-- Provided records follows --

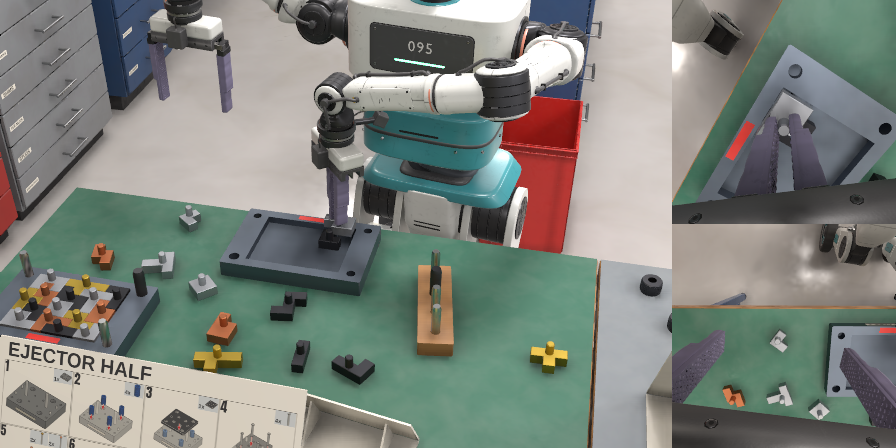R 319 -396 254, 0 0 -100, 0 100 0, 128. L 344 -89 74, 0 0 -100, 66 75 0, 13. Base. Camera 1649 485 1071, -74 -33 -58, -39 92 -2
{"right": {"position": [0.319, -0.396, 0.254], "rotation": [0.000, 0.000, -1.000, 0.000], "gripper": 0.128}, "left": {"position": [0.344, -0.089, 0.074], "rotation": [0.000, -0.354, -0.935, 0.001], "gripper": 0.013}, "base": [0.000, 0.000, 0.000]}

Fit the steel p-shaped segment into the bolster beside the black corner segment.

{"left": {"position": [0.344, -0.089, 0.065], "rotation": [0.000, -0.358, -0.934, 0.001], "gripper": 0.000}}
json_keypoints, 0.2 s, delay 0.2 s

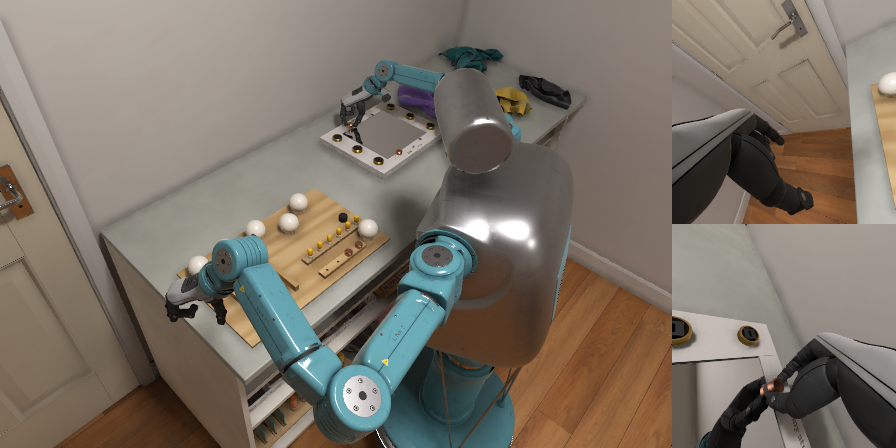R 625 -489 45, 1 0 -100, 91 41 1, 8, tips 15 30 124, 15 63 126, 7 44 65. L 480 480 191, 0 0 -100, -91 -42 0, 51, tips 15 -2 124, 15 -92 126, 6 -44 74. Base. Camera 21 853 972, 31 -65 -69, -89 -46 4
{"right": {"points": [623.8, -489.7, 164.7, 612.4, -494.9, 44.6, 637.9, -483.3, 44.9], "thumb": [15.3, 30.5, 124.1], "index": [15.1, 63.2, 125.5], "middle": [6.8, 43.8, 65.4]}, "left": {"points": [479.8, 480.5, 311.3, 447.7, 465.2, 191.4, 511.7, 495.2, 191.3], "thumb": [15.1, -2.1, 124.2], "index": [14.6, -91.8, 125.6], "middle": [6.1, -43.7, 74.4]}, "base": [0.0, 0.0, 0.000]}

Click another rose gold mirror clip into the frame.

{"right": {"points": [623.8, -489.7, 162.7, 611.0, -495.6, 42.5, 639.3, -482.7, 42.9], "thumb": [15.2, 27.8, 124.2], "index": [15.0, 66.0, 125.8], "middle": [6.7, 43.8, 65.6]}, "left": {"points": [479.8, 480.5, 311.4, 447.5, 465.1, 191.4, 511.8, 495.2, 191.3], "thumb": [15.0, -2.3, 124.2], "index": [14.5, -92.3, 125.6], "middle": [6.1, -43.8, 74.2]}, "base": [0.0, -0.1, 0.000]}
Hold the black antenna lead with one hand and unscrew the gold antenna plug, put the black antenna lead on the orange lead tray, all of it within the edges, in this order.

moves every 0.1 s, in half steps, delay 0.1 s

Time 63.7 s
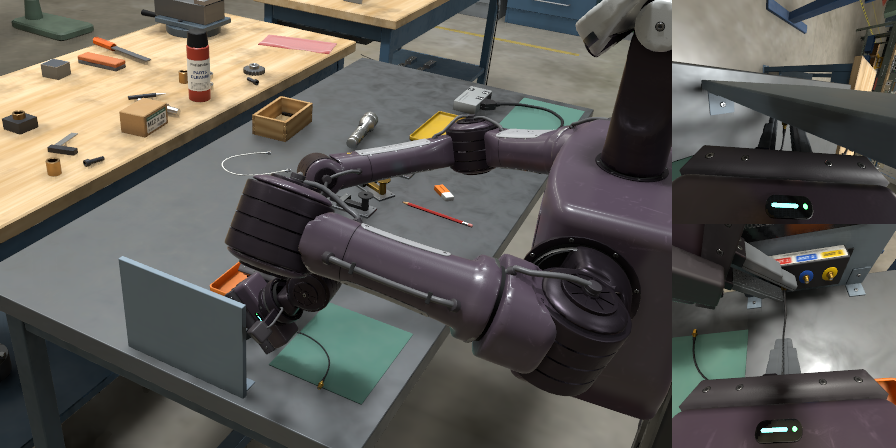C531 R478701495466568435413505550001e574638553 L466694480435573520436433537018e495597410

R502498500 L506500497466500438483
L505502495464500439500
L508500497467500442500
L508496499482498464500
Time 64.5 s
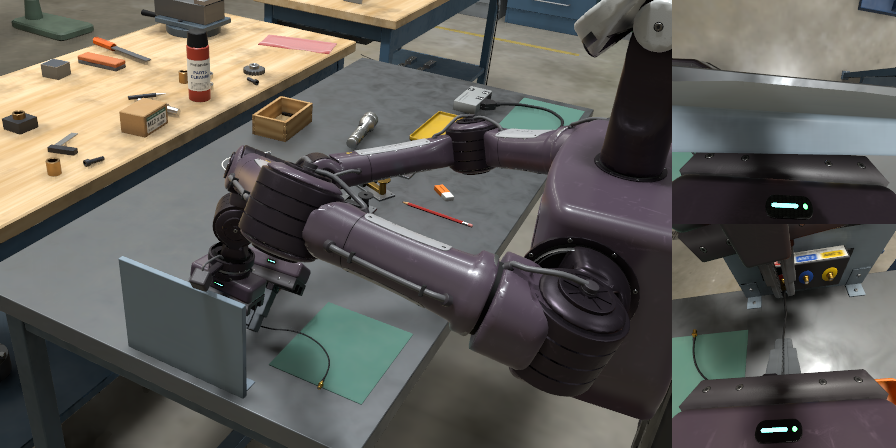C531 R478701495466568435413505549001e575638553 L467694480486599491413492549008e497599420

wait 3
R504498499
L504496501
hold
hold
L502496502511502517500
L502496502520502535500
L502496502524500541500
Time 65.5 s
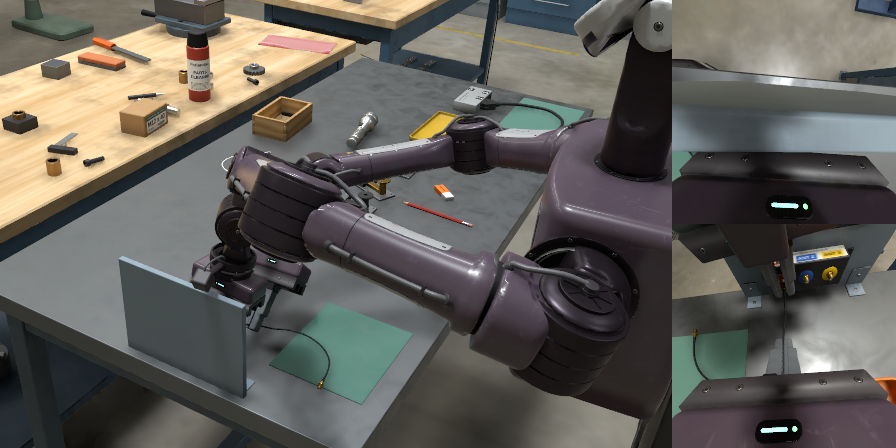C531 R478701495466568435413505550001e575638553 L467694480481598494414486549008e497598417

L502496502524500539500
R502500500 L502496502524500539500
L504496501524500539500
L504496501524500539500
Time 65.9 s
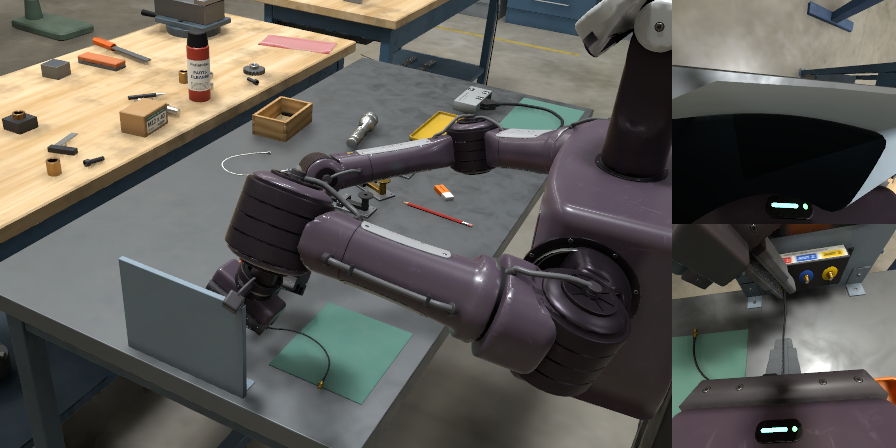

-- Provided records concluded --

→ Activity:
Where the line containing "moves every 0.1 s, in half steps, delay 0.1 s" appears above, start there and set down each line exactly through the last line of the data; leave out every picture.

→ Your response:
moves every 0.1 s, in half steps, delay 0.1 s

Time 63.7 s
C531 R478701495466568435413505550001e574638553 L466694480435573520436433537018e495597410

R502498500 L506500497466500438483
L505502495464500439500
L508500497467500442500
L508496499482498464500
Time 64.5 s
C531 R478701495466568435413505549001e575638553 L467694480486599491413492549008e497599420

wait 3
R504498499
L504496501
hold
hold
L502496502511502517500
L502496502520502535500
L502496502524500541500
Time 65.5 s
C531 R478701495466568435413505550001e575638553 L467694480481598494414486549008e497598417

L502496502524500539500
R502500500 L502496502524500539500
L504496501524500539500
L504496501524500539500
Time 65.9 s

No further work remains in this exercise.